Mum: ‘Where are you?’

Me: ‘Walking to the bus stop’

Mum: ‘What are you doing? Go home. If you carry on like this you’re going to end up in hospital. GO HOME. You’re no use to anyone in this state’

Me: Okay…

I knew I wasn’t well enough to go to work but thought I should be going. I needed someone to tell me. And so I turned around and went home. I thought a couple of days off and I’d be back at work before Christmas. How wrong was I. I didn’t return to work until the following April and even then it was only part time and short lived. (If you want to read my story in full see this post).

Viruses are so often the start of ME/CFS and so instill a real fear in those of us with this illness. Over the last few years I have done everything I can to avoid catching colds or the flu, knowing that they have been the undoing of me so many times before. ME/CFS is horrible. ME/CFS + the flu is just plain mean.

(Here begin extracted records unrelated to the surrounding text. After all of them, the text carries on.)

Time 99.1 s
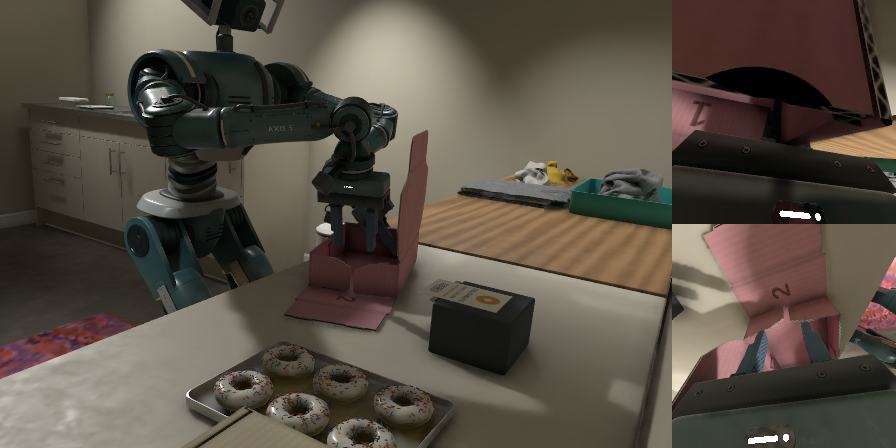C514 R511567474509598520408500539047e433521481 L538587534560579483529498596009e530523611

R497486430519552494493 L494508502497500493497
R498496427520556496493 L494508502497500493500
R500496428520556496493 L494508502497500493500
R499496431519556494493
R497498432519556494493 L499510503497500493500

For me and so many others the fear is totally understandable, given how my life my changed in 2010 thanks to catching the flu virus doing the rounds, it is only natural that I would be scared of what catching a cold or the flu would now do to me. But no good comes from feeling that way. The fear of ‘is this going to make me relapse’, ‘am I going to go backwards’, ‘how am I ever going to get over this’, just heightens anxiety and increases the stress response in our already overly active nervous system. This in turn causes the standard ME/CFS symptoms to worsen, which seemingly validates our fears and fuels the fire even further, which in turn increases the stress….you get the picture. In short literally nothing good happens.

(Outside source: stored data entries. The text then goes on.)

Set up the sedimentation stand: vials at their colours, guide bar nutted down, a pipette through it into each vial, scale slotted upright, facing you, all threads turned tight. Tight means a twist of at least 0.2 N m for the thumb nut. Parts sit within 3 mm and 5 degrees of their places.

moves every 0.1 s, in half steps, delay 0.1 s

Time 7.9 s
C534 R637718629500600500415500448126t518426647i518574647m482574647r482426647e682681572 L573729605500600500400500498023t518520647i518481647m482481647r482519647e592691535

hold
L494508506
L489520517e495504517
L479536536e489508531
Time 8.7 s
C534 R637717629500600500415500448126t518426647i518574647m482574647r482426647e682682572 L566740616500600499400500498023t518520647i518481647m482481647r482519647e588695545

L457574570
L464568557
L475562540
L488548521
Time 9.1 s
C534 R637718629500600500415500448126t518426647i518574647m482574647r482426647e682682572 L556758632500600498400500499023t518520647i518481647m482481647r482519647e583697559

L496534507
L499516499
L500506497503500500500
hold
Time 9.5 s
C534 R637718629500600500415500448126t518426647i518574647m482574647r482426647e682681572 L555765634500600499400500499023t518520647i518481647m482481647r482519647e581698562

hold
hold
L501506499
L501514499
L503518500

I am currently sporting a nice red nose and husky voice. I’ve caught the bad cold that has being going around over the last few weeks. I’m actually quite proud, I didn’t catch it from Mr B when he had it a month ago. My immune system is clearly more robust now than I perhaps thought. That statement still stands despite me now being a coughing, sniffing, Vicks vapour inhaling delight. As bad as I feel, I don’t feel anywhere close to as awful as I have felt many times before. My body has met this cold and said ‘NO! You are not taking Jess down, not this time’! And that in itself feels to me like an achievement and another milestone in my road to recovery. Yes my head feels like it is overstuffed and needs piercing to let the congestion out and yes all I want to do is curl up and snooze. But I am still able to function. I still cooked dinner the other night (egg fried rice with lashings of fresh ginger, onion and garlic, all good antidotes to head colds I’m told) and although I felt pretty rough by the time I got back, I was still able to go for a little walk to buy myself more anti flu medication yesterday.  When my ME/CFS was rife, even without a cold, even on a good day, I wasn’t able to do these things. So to be able to carry on and look after myself (and a drunken, hungover, stinking man as I did on Sunday) is definitely a score for me: Jess 1 ME/CFS 0.

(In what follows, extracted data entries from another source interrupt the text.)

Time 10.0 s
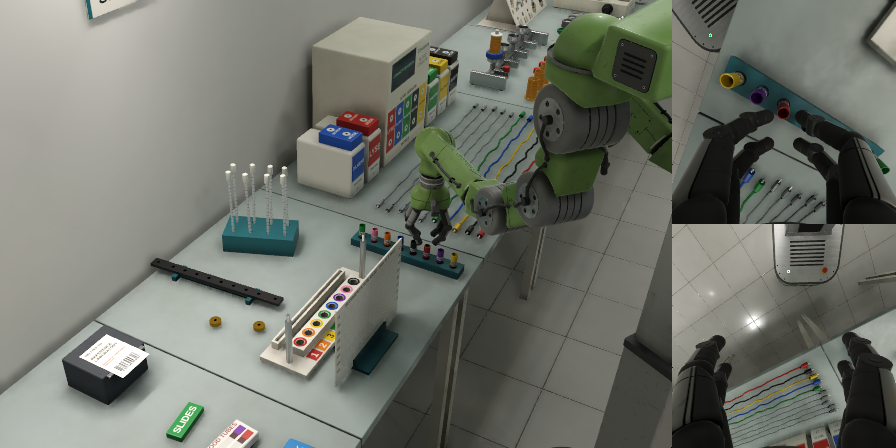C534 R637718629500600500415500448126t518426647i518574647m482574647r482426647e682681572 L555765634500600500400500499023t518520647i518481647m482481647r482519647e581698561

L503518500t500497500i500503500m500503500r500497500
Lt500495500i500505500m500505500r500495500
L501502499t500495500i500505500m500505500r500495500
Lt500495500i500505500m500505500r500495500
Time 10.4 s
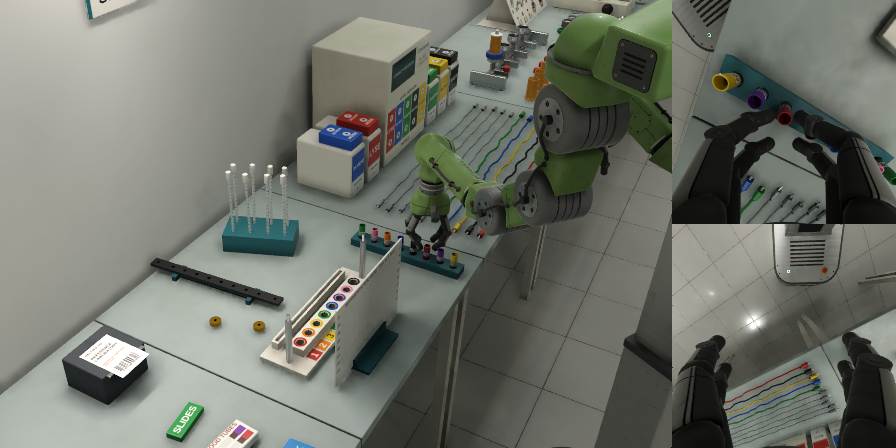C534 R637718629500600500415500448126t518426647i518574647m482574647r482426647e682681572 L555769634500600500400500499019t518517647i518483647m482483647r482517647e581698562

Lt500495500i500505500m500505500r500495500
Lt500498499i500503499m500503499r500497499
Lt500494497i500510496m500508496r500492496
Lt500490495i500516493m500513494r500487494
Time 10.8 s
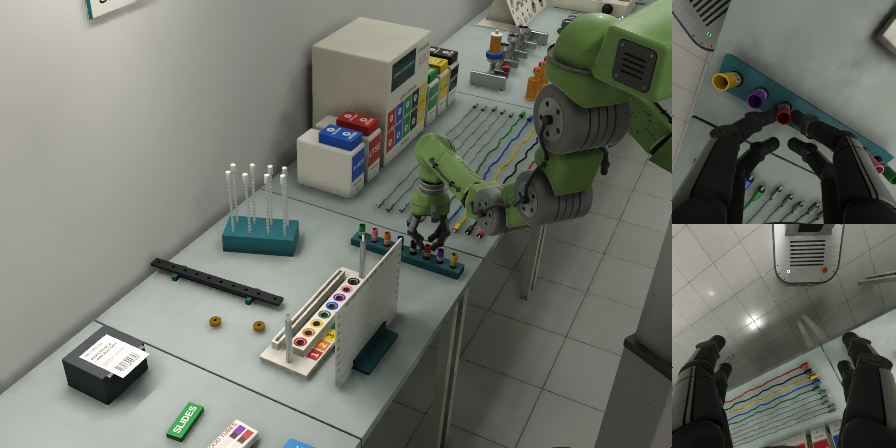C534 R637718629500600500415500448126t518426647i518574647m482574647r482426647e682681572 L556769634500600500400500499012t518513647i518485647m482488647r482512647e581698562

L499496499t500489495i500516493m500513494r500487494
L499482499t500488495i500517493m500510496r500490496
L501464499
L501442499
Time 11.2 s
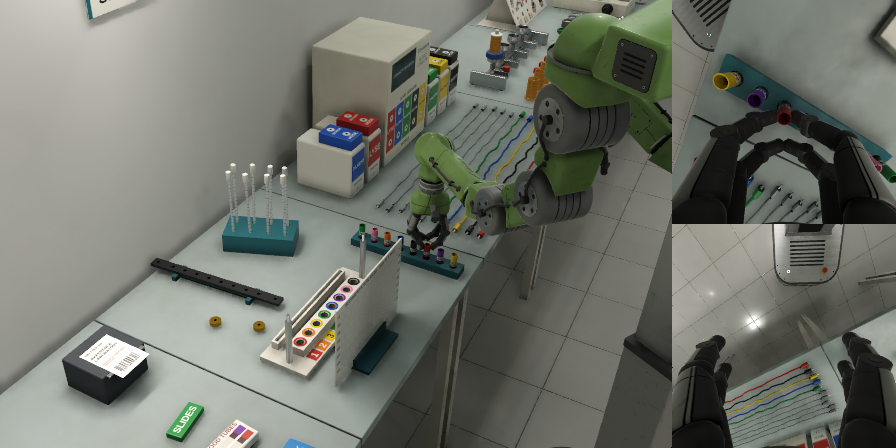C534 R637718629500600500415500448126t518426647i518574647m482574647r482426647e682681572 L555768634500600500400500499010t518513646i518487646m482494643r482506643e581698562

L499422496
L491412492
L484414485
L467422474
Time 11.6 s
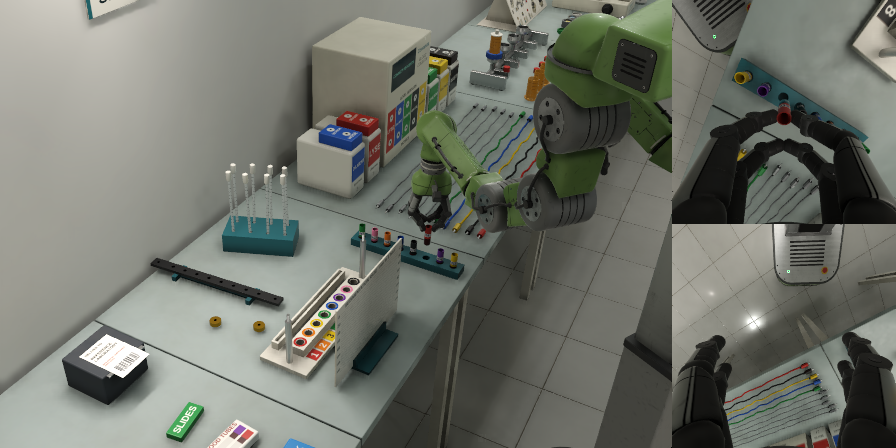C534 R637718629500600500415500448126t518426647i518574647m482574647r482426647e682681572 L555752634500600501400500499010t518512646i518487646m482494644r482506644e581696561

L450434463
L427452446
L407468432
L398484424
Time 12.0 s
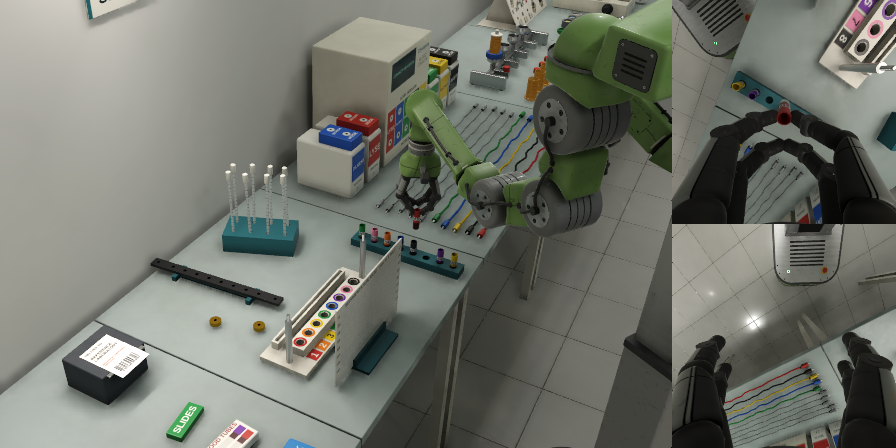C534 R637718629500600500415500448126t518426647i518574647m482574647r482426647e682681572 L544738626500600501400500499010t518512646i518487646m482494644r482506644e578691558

The fear is still there. I guess it always will be. I am still learning to trust my body again. But I do genuinely feel the fear is less real this time. The further I move forward, little by little fear’s hold on me gets less and less. I can do this. I am getting better. I am recovering. ME/CFS is no longer winning and neither is this pesky cold.

For now though, I’ll keep myself swathed in cotton wool. I’m still fragile. I know that. I’ll keep being kind to myself and keep steering operation beat bad cold into submission: drinking my hot honey and lemon, eating clementines like there’s no tomorrow, slurping homemade soup, relaxing in bubble baths, watching trashy TV huddled under the quilt Mr B’s lovely Mum made for us, inhaling Vicks vapour rub and, when I feel like it, gently moving my body by doing soothing yoga like this Yoga for When You Are Sick sequence by Yoga With Adriene  (I highly recommend her You Tube channel for lots of free inspiring yoga videos by the way).

That’s all from me for now. Back to the sofa and quilt I go.